Feb 05, 2020 10:11PM ● By Sheila Mahan

by Nancy DeVault


Mia Crisostomo started selling handmade accessories to classmates in sixth grade. Back then, she crocheted beanie hats and tablet covers. Today, the 20-year-old college junior designs machine-washable tote bags, hair scrunchies and outfits by upcycling used clothing and household textiles. Her pupil patronage has considerably grown from a small middle school classroom to the vast campus at the University of Florida, in Gainesville, thanks to her Instagram shop @RedefinedGoods. Launched a year ago, this micro-company aligns with the slow fashion movement of inspiring consumers to shop with intention for environmentally friendly products. 

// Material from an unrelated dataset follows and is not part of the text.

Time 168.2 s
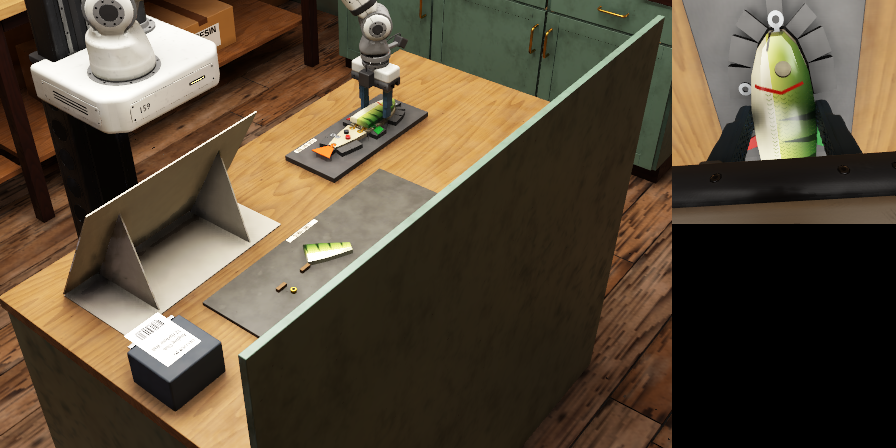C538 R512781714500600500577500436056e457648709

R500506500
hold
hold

“I have a history of making and selling things,” says Crisostomo, who grew up in Orlando. “My mom taught me how to sew, knit and crochet when I was about 9 years old, and ever since then I’ve been experimenting with making my own clothes and other things.” Crisostomo is currently dually majoring in marketing and sustainability studies, though she hopes her own history will lead to a successful future in slow fashion merchandising.


This conscious consumer finds a lot of her materials at local thrift stores, but recently began soliciting donations from family and friends with the intent to repurpose discarded hand-me-downs into useful items that would otherwise clog landfills. “I usually buy things without a set design in mind, and just know I will find something to pair with it eventually. If I think material would look good as a bag, I pick it up,” she explains about her impromptu creativity.  

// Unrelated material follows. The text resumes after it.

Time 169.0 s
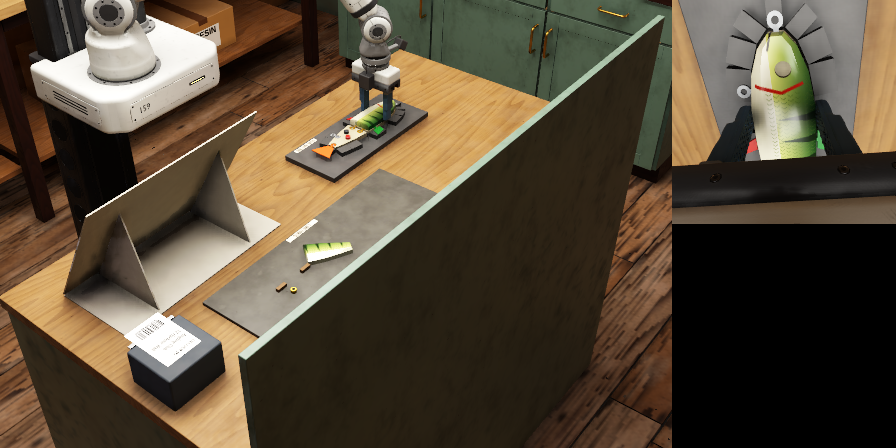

Crisostomo’s tote bags feature a double-layered base made from durable material such as corduroy, khaki or denim. “This makes the bag much sturdier and suitable for carrying heavier items like books and laptops,” she explains, with her student clientele in mind. Button-down shirts, bed sheets or curtains are used for the design’s top half. Scrap-made straps complete the one-of-a-kind creations that combine solid and patterned fabrics.


This young entrepreneur says she’s always loved thrifting to convert unique vintage pieces to current styles. Over time, her objective became less about fashion trends and more about purposeful fashion statements. “As I started getting deeper into my sustainability studies, I realized that I would like to make a bigger impact. I thought I could transition to bags to be marketed as a replacement for plastic and help motivate people toward a sustainable lifestyle more so than just with clothes,” she professes.


Crisostomo describes herself as “conservative” about waste. In fact, the scrunchies came about as a way to utilize leftover material. She hasn’t trashed a single scrap because she intends to introduce other upcycled projects such as pillows made with scrap stuffing.


In addition to product posts, Crisostomo offers sustainable living tips on social media to educate and empower others that showcase her own lifestyle. She follows a vegan diet, shops at local farmers’ markets, prefers bikes over driving when possible and composts waste.

 by Nancy DeVault

Using a sewing machine, Crisostomo devotes about 45 to 60 minutes to the construction of each bag. Then, every Friday at 5 p.m., Redefined Goods has a “bag drop” on Instagram. “I post all the bags I made that week, usually six to nine bags, and then it’s first-come, first-serve and comment to buy it; followed by a DM [direct message] for further purchasing instructions,” she explains. “I sell out every week!”


Crisostomo has sold roughly 150 tote bags, 80 scrunchies and 20 garments online, plus more at occasional pop-up sales like the Indie Flea and Earth Day Festival. Redefined Goods prices tote bags at $30, scrunchies at three for $10 and clothing at $20 to $30. While she will occasionally participate in vendor events, her designs are now exclusively available on Instagram. Crisostomo plans to eventually hire other crafters to increase production and also add a social action component to Redefined Goods.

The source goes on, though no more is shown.